I've been running OpenClaw's components in separate VMs on a Proxmox cluster, but I wanted to tighten things up further at the container level. The orchestrator and tool executor are the two components that *really* shouldn't have the same level of system access. While network segmentation is your first line of defense, seccomp-bpf is a solid last-ditch filter for syscalls.
Here's my approach for creating restrictive seccomp profiles for each component. The goal is to block any syscall that isn't strictly necessary for their operation, reducing the attack surface if one gets compromised.

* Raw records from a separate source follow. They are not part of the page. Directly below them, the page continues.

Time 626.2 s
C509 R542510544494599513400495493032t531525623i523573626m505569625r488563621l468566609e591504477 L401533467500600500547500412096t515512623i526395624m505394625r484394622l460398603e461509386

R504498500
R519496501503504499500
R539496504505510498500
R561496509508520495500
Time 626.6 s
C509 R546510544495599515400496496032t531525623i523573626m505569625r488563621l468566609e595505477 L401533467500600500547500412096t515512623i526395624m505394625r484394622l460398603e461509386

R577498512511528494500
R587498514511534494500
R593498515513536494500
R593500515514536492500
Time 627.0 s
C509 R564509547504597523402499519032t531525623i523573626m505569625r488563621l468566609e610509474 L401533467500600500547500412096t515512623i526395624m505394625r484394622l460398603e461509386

**Orchestrator Profile (openclaw-orchestrator.json)**
The orchestrator mainly needs to talk to the network, manage some in-memory state, and spawn the tool executor. It doesn't need filesystem writes outside its own logs.
```json
{
"defaultAction": "SCMP_ACT_ERRNO",
"architectures": ["SCMP_ARCH_X86_64"],
"syscalls": [
{"names": ["epoll_wait", "accept", "read", "write"], "action": "SCMP_ACT_ALLOW"},
{"names": ["socket", "connect", "bind", "listen"], "action": "SCMP_ACT_ALLOW"},
{"names": ["clone", "waitpid", "kill"], "action": "SCMP_ACT_ALLOW"},
{"names": ["brk", "mmap", "munmap", "mprotect"], "action": "SCMP_ACT_ALLOW"},
{"names": ["clock_gettime", "getpid", "gettid"], "action": "SCMP_ACT_ALLOW"}
]
}
```
Key restrictions here: no `execve` (it shouldn't be executing random binaries), no `ptrace`, no `setuid` families.

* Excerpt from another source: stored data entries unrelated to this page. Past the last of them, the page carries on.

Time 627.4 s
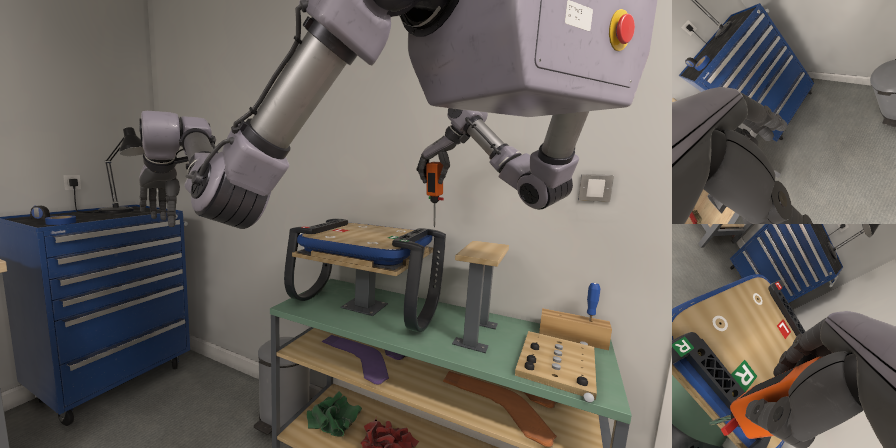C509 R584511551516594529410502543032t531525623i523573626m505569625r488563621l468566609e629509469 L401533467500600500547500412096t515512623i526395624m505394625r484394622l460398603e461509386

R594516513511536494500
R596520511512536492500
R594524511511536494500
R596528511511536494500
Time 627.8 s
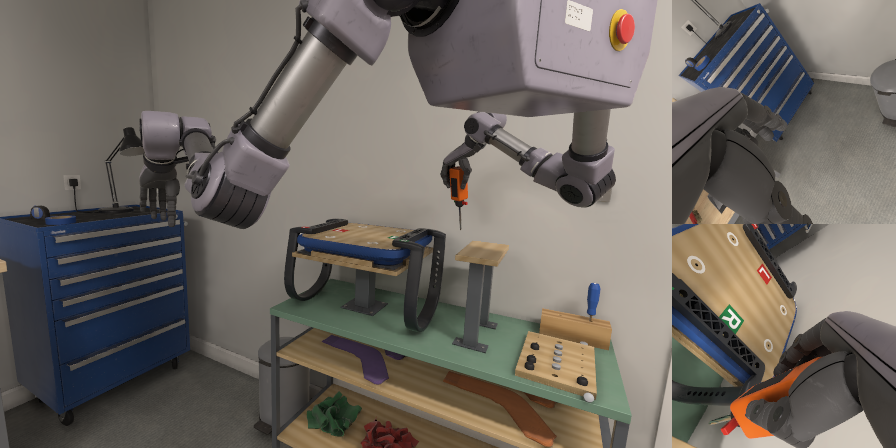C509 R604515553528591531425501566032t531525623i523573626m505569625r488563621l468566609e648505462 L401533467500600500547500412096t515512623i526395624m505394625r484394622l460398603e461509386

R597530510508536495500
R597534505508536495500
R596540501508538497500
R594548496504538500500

**Tool Executor Profile (openclaw-tool-executor.json)**
This one is trickier. It needs to execute various tools (like `curl`, `nmap` in the security context) via subprocesses, which requires `execve`. But we can heavily restrict what it does afterwards.
```json
{
"defaultAction": "SCMP_ACT_ERRNO",
"architectures": ["SCMP_ARCH_X86_64"],
"syscalls": [
{"names": ["execve", "wait4", "clone"], "action": "SCMP_ACT_ALLOW"},
{"names": ["read", "write", "open", "close", "fstat"], "action": "SCMP_ACT_ALLOW"},
{"names": ["socket", "connect", "getpeername", "getsockname"], "action": "SCMP_ACT_ALLOW"},
{"names": ["brk", "mmap", "munmap"], "action": "SCMP_ACT_ALLOW"},
{"names": ["getuid", "getgid", "getpid", "arch_prctl"], "action": "SCMP_ACT_ALLOW"}
]
}
```
Notably, I'm blocking `ptrace`, `personality`, `setns`, and `unshare`. The tool executor shouldn't be modifying namespaces or debugging other processes.
**Deployment Notes**
* Apply these with Docker using `--security-opt seccomp=/path/to/profile.json`.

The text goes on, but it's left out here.